A heavy wet snow fell over night, about four inches altogether. Dan ended up plowing for four hours with the tractor! I shoveled out below at the farm house. Cara shoveled out her cottage and above at the hoop house and buck shed. This didn’t take us very long.
While I waited for Dan to finish plowing, I puttered around the house, cleaning, putting things away, thinking, not thinking and spacing out, starting the fire and deciding I should cook something with stick to your ribs warmth for Dan when he came back inside. I knew he’d be cold from sitting on the tractor in the alternating snow and rain.

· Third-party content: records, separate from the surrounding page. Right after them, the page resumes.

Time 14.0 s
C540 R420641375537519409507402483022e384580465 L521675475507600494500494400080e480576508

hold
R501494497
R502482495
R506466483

I adapted a farinata recipe from Margaret Roach, adding Italian sausage and using what I had in the fridge. You can find her recipe here.
Ingredients
- 1/2 lb Italian sausage
- 4 cloves chopped garlic (I used Bialas Farms garlic, the best you can get)
- 1 T olive oil
- 1/2 lb kale or cabbage or mix (I used Bialas Farms cabbage because I had it. For a prettier soup with more contrasting color, kale would be better. Bialas also has superb kale, I just didn’t have any today)
- 6 cups broth (I used part chicken and part water because I had an open box of broth in the fridge equaling 4 cups so I added 2 cups water to that)
- 1 teaspoon sea salt
- 3/4 cup polenta (cornmeal) (I used Brooklyn Bean‘s killer polenta…yum!)

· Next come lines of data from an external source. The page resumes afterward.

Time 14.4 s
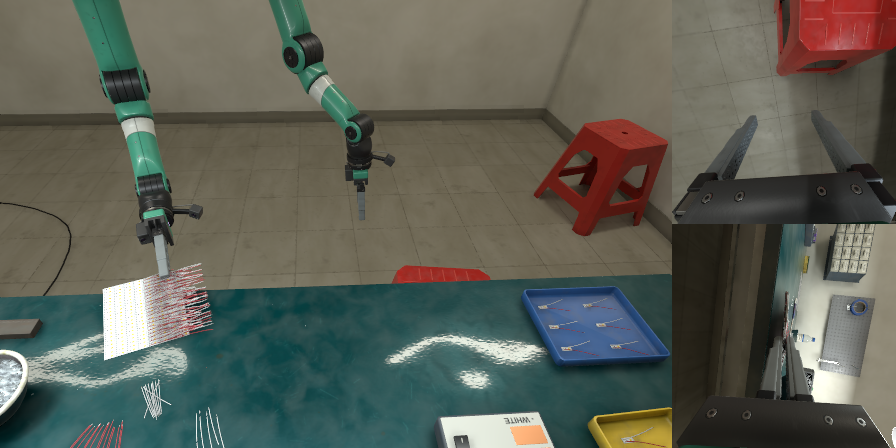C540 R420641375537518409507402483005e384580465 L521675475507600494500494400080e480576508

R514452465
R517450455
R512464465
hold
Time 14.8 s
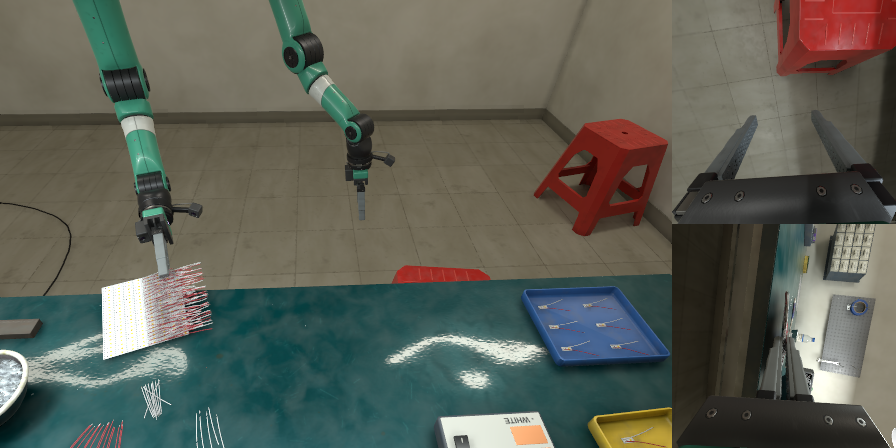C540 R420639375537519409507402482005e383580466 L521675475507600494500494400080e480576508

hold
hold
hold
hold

- 1/2 cup grated hard cheese (I used some of my stash of 3 year old raw milk hard goat cheese that I had made before we were licensed)
Steps
Break up and cook the sausage well. Scoop out with slotted spoon reserving the fat in the pan and set aside. Add olive oil and saute garlic and greens until wilted. Add broth and salt and cooked sausage and bring to a simmer until greens are tender. Gradually stir in polenta and cook on simmer until creamy, about ten minutes. Fold in grated cheese. Serve immediately.


December 27, 2012 at 9:56 pm |
I love putting polenta in soups to thicken them! Now I must get some sausage to go with the kale in the greenhouse
December 29, 2012 at 6:20 pm |
I have never thought to put polenta into a soup but that sounds terrific!